Luma followed their gaze. Up close, the flowers seemed impossible in this dry place, so thin-stemmed and precise.
“I don’t know them,” she said.
“I don’t either.”
Something in her eased at that. Not because the ignorance mattered, but because Wynn said it without apology, without making lack into failure. Just: I don’t know.
The phrase sat there in the shade between them, plain and unguarded.
Wynn leaned their head back against the dome’s curve and closed their eyes for a moment, face turned toward the warmth held in the wall. “Long light today,” they said.
Luma looked at them, then at the open land beyond, bleached now with noon and stretching farther than it had from the ridge. “Yes.”
No one in Cairnwell had asked her where she was this afternoon because no one in Cairnwell knew. No one had expected her to be sitting in the shade of a half-buried structure with a stranger who carried almost nothing and spoke as if time were not something to be managed. The thought should have sharpened guilt. Instead it moved through her like the hum through the floor of the chamber—steady, difficult to name, impossible now to stop feeling.

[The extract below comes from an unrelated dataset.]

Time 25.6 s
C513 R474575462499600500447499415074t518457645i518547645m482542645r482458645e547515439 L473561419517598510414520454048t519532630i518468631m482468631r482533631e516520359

Wynn opened their eyes. “There’s a spring west of here,” they said. “Not far. Better water than what I’ve got left.” They rose in one compact movement, brushed dust from their palms, and slung the skin over one shoulder.
They did not ask if she wanted to come.
Luma stood anyway.
The creature rose from its stone and stretched, long-backed and careful, then fell in behind them as if this had already been decided by everyone except her mind.
She looked once toward the east, though the route was nowhere visible from here. Then she adjusted the strap of her pack and followed Wynn into the long middle of the day.